Medial efferent effects on auditory-nerve responses to tail-frequency tones II: Alteration of phase

It is often assumed that at frequencies in the tuning-curve tail there is a passive, constant coupling of basilar-membrane motion to inner hair cell (IHC) stereocilia. This paper shows changes in the phase of auditory-nerve-fiber (ANF) responses to tail-frequency tones and calls into question whether basilar-membrane-to-IHC coupling is constant. In cat ANFs with characteristic frequencies greater than or equal to 10 kHz, efferent effects on the phase of ANF responses to tail-frequency tones were measured. Efferent stimulation caused substantial changes in ANF phase (Delta Phi) (range -80 degrees to +60 degrees, average -15 degrees, a phase lag) with the largest changes at sound levels near threshold and 3-4 octaves below characteristic frequency (CF). At these tail frequencies, efferent stimulation had much less effect on the phase of the cochlear microphonic (CM) than on ANF phase.
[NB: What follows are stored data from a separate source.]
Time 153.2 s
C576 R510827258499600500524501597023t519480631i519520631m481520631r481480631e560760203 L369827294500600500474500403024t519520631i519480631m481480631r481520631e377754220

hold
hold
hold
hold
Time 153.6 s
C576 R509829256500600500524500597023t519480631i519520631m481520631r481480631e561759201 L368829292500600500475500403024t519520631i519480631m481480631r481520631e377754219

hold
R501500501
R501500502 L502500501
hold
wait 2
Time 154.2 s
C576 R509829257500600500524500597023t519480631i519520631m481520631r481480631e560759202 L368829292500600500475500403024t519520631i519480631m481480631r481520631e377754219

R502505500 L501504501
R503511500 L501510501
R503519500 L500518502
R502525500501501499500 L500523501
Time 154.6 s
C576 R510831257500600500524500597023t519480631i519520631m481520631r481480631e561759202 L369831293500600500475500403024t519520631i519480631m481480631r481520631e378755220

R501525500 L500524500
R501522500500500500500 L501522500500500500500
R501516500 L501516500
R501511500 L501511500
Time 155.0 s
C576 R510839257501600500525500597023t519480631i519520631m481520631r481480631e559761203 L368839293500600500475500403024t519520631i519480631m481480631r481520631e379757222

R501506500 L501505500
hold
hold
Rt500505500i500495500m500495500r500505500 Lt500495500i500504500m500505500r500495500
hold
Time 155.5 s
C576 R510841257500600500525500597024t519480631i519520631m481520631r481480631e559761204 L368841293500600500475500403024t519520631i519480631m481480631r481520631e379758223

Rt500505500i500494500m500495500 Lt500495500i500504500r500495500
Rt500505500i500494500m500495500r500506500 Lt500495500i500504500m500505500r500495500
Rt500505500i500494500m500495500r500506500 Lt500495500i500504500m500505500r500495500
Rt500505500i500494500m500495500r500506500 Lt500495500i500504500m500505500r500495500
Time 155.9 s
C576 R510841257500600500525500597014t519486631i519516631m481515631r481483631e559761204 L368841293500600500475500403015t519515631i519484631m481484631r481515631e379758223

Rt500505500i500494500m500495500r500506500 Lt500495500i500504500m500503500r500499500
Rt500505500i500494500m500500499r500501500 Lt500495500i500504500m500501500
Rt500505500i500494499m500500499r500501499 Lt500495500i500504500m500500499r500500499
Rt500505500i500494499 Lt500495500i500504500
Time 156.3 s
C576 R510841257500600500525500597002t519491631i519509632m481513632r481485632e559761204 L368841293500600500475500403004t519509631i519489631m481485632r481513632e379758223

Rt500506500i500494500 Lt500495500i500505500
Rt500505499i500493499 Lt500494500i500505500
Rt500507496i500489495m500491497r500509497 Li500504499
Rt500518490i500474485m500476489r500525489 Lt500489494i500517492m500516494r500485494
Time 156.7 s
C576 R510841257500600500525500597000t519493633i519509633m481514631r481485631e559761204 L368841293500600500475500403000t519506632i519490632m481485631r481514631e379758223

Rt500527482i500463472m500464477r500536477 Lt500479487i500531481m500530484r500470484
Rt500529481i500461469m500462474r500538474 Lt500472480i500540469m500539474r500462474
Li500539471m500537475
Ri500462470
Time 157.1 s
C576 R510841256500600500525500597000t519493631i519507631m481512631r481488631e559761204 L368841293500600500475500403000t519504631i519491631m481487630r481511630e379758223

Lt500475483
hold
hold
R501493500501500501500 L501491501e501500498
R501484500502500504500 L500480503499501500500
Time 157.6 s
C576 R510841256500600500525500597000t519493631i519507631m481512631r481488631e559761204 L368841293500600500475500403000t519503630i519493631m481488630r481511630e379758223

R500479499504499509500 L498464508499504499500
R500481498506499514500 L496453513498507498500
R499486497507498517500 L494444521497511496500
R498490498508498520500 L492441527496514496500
Thus, since CM is synchronous with basilar-membrane motion for low-frequency stimuli in the cochlear base, the efferent-induced change in ANF phase is unlikely to be due entirely to a change in basilar-membrane phase. At tail frequencies, ANF phase changed with sound level (often by 90 degrees-180 degrees) and the Delta Phi from a fiber was positively correlated with the slope of its phase-versus-sound-level function at the same frequency, as if Delta Phi were caused by a 2-4 dB increase in sound level. This correlation suggests that the processes that produce the change in ANF phase with sound level at tail frequencies are also involved in producing Delta Phi. It is hypothesized that both efferent stimulation and increases in sound level produce similar phase changes because they both produce a similar mix of cochlear vibrational modes. (C) 2000 Acoustical Society of America. [S0001-4966(00)00808-0].